Trevor Harmon speaking to a group of people at Gatsby Days LA

Sell things fast with Gatsby and Shopify

23 Apr 2020 / 11 min read

Speed is the most important factor in converting patrons to buyers online. According to a study by Akamai, a 100ms delay causes conversion to drop 7%. If that's additive, a 1 second delay would cause a site to lose 51.6% of its customers!

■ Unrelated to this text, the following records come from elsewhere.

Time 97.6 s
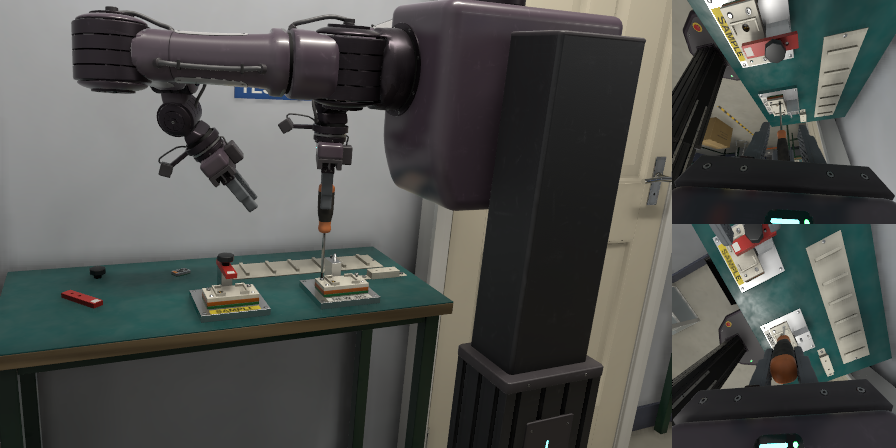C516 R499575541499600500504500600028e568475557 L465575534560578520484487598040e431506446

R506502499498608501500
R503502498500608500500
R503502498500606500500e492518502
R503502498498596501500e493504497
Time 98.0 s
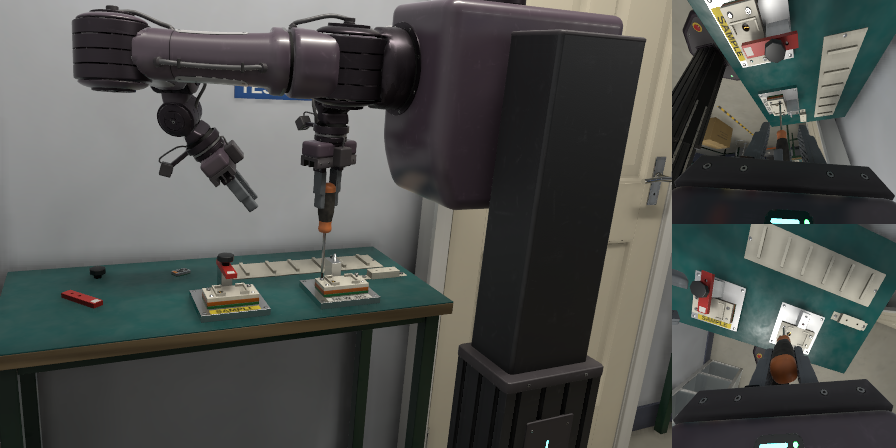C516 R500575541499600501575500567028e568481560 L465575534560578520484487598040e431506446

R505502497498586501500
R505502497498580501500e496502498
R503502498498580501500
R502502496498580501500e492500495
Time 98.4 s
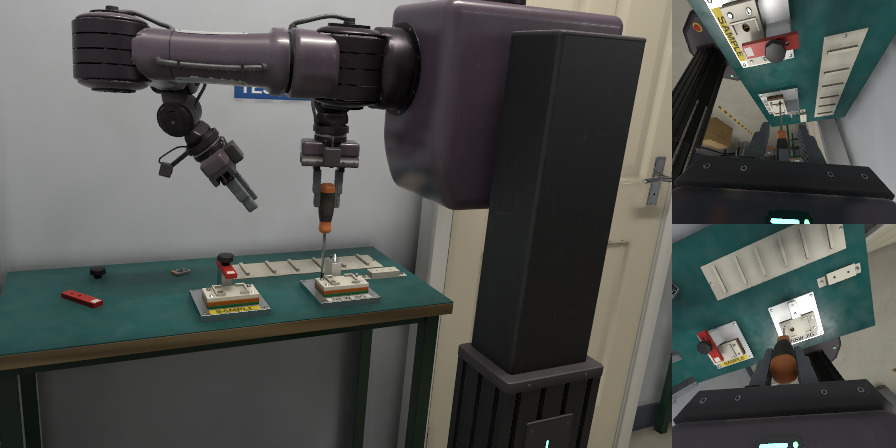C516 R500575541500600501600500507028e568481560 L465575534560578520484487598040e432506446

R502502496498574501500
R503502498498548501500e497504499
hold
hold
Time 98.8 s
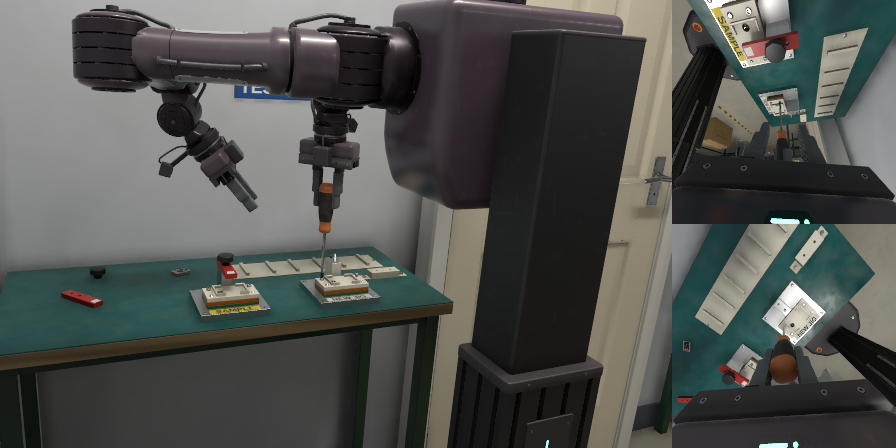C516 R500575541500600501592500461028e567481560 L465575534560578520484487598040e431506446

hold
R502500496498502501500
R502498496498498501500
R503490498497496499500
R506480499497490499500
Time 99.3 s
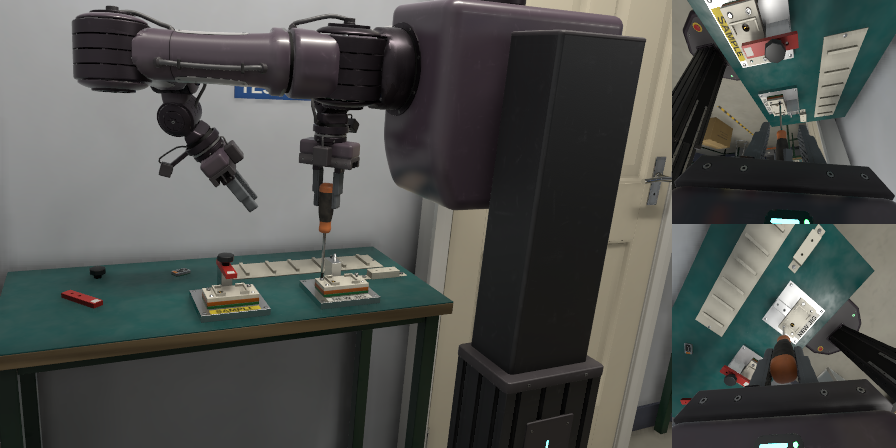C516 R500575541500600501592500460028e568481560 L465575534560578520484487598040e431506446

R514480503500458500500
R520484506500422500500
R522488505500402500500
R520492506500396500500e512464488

If speed is the most important thing in e-commerce, then Gatsby is your best friend in building an e-commerce site. Gatsby's performance has been written about already, but for me it comes down to this (photo courtesy of Grant Glidewell):

A Google Lighthouse audit report with a perfect score, showing fireworks exploding around the scores

Out of the box, Gatsby's lighthouse score shows just how performant it is ⚡. But Gatsby won't do all the e-commerce work for you–that's where Shopify comes in. I might be biased, but I think Shopify is the best e-commerce platform to build on. If you're wondering why, here are just a few (of the many!) reasons:

  1. Shopify is not just a product but also a platform with a large and diverse app ecosystem. If Shopify doesn't perfectly meet your needs out of the box, there's a good chance that you'll be able to find apps that meet your needs.
  2. Shopify is priced to scale with your business. You get to focus on selling products instead of trying to figure out how to pay for software licenses.
  3. The Shopify Fulfillment Network enables merchants to offer competitive shipping times.

Building an e-commerce store with Shopify and Gatsby lets you control the entire customer experience (not to mention a great developer experience!) while leveraging the power of Shopify.

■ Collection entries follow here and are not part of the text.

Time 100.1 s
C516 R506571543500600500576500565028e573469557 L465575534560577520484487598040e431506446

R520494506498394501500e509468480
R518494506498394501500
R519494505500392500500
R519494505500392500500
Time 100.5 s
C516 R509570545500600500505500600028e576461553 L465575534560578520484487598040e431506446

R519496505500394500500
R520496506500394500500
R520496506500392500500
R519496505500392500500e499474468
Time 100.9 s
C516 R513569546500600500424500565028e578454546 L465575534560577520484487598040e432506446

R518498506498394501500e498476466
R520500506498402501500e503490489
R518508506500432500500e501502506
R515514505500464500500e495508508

Building our first Gatsby-powered store

Let's imagine that our good friend Derek wants our help in building an online store. He's a goose farmer, and makes goose down jackets. Here's him with his geese (photo courtesy of Jill Laurie Goodman):

A man holding a bucket surrounded on either side by geese in a field

He wants to set up his own brand of down jackets called "Only Down", and he's asked that we help with the website. Here are the steps we'll take to do that:

  1. Setup Shopify store with necessary options
  2. Pull data from Shopify into Gatsby
  3. Use Shopify data in Gatsby to create pages
  4. Use shopify-buy plugin to manage checkout
  5. Buy something!

Setting up a Shopify store

When setting up a Shopify store, the first decision to make is the type of account we'll signup for: store trial or Shopify partner. Each option has its benefits:

  • Store Trial: the store trial/plan is great for those who know exactly what they want to build and are ready to sell products almost immediately. The trial is 14 days long and allows you to do everything you need to do within Shopify for this process. The only downside is that the checkout experience is disabled until you choose a plan.
  • Shopify Partner: a Shopify partner account allows you to build on top of Shopify without focusing so much on what products you're selling. It allows you to have the full store experience (including the checkout experience), lets you build stores and apps, and just generally experiment with Shopify. Oh, and it's free! 🎉

After looking at each, we sign up for a Partner account, make a new demo store, and we're ready to go! When setting up our store, we'll need to do two distinct steps to get a full-functioning "test" store: set up a test payment gateway and create a new private app.

Bogus Gateway

Shopify has a "bogus gateway" that lets you accept fake credit cards in order to test the customer experience end to end. To set this up, you'll need to take the following steps:

  • Go to your store's settings
  • Choose "Payment Providers" and third party payment providers
  • Search for "Bogus Gateway", and then activate it

A screenshot of Shopify's Bogus Gateway setup screen

Once you've activated the bogus gateway, you'll be able to send fake transactions while testing.

New Private App

After activating the bogus gateway, the next thing to do is to create a new private app. To do this, you'll take the following steps:

  • Go to the "Apps" tab, and then click the "Manage Private Apps" link
  • Create a new private app, and fill in the appropriate information
  • At the bottom of the private app creation page, make sure to check the Storefront API section. This is the API that gatsby-source-shopify uses to pull product information into Gatsby.
  • Under the Storefront API section, be sure to check the boxes next to Read product tags and Read customer tags. If you don't, Gatsby will throw an error that might seem confusing or hard to understand. Might as well catch it now!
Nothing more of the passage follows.